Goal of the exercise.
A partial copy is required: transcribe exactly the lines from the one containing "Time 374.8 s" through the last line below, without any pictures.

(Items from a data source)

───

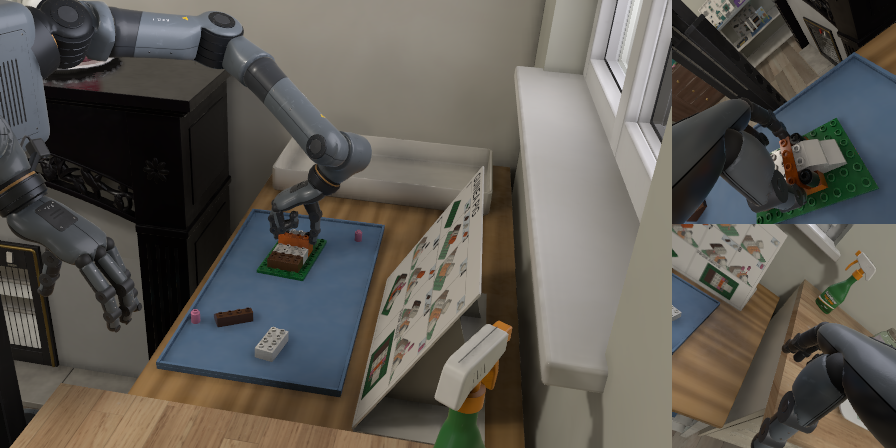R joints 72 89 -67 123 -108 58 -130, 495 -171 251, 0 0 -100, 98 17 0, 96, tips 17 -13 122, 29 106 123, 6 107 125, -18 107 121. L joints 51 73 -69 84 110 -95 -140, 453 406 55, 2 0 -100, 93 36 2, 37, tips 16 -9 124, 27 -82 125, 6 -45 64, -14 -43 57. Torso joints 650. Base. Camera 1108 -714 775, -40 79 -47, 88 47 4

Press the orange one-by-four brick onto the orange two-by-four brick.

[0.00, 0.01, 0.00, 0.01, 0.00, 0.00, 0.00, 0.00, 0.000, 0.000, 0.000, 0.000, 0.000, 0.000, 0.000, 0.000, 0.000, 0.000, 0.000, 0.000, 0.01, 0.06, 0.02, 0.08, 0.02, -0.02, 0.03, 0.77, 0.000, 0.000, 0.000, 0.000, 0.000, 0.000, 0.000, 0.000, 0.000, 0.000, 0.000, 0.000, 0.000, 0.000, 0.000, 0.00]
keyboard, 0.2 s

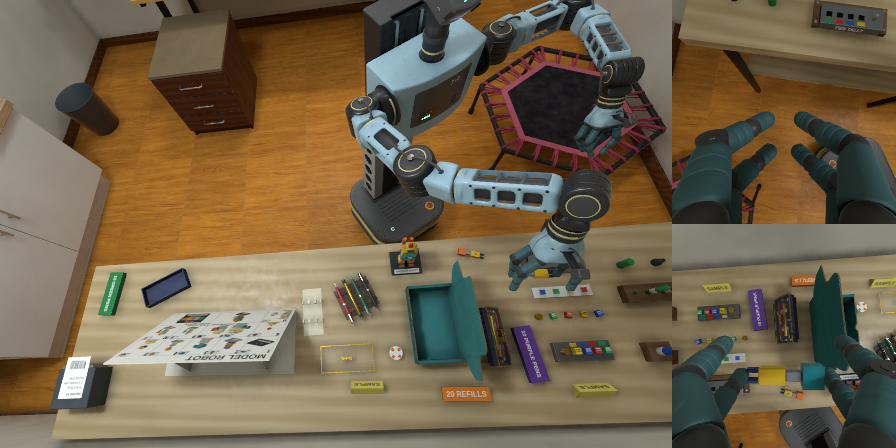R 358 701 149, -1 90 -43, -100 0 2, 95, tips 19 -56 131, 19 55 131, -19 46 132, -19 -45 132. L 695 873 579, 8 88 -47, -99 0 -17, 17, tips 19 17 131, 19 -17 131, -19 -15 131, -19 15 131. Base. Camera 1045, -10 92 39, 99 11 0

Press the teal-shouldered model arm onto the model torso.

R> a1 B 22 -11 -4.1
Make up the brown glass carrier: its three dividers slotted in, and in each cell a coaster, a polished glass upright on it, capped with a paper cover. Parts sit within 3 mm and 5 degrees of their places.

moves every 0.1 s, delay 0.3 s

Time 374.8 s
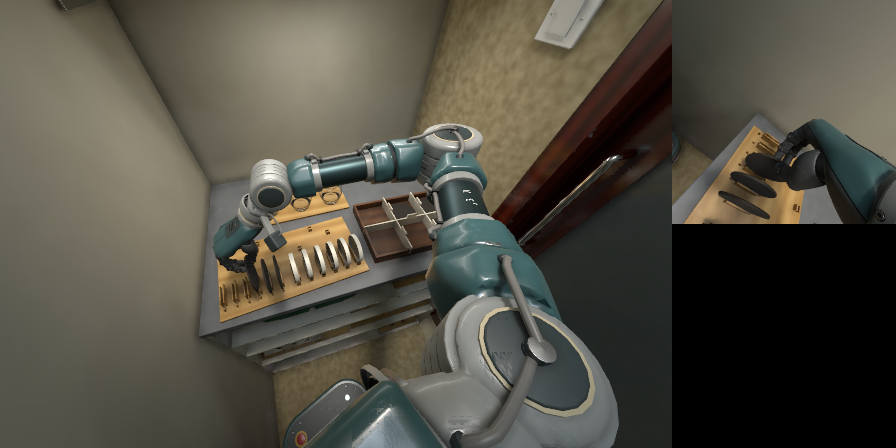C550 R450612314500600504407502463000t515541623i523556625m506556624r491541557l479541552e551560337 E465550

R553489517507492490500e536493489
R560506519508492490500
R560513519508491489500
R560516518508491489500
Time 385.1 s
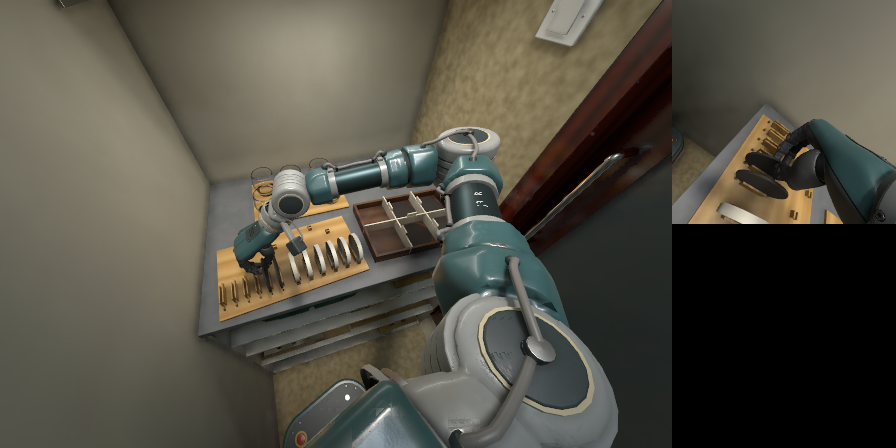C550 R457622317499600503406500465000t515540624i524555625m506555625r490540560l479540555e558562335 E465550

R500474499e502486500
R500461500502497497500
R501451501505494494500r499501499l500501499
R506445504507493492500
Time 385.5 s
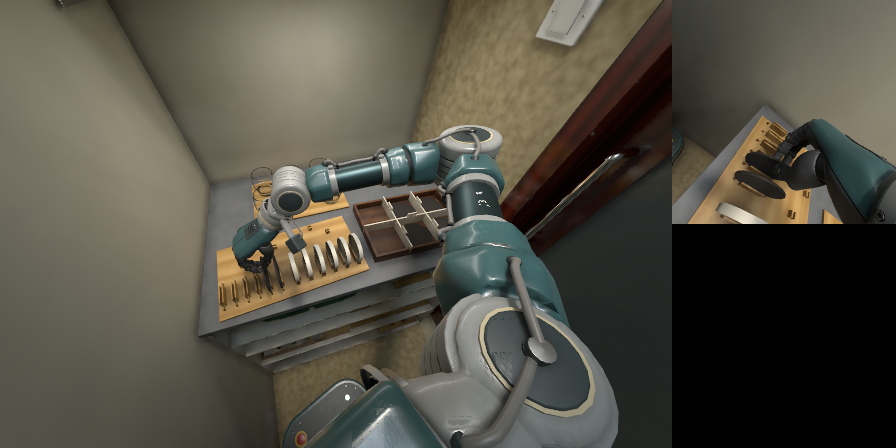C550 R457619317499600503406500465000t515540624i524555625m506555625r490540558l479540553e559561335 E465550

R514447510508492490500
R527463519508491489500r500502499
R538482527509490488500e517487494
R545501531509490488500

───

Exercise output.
Time 374.8 s
C550 R450612314500600504407502463000t515541623i523556625m506556624r491541557l479541552e551560337 E465550

R553489517507492490500e536493489
R560506519508492490500
R560513519508491489500
R560516518508491489500
Time 385.1 s
C550 R457622317499600503406500465000t515540624i524555625m506555625r490540560l479540555e558562335 E465550

R500474499e502486500
R500461500502497497500
R501451501505494494500r499501499l500501499
R506445504507493492500
Time 385.5 s
C550 R457619317499600503406500465000t515540624i524555625m506555625r490540558l479540553e559561335 E465550

R514447510508492490500
R527463519508491489500r500502499
R538482527509490488500e517487494
R545501531509490488500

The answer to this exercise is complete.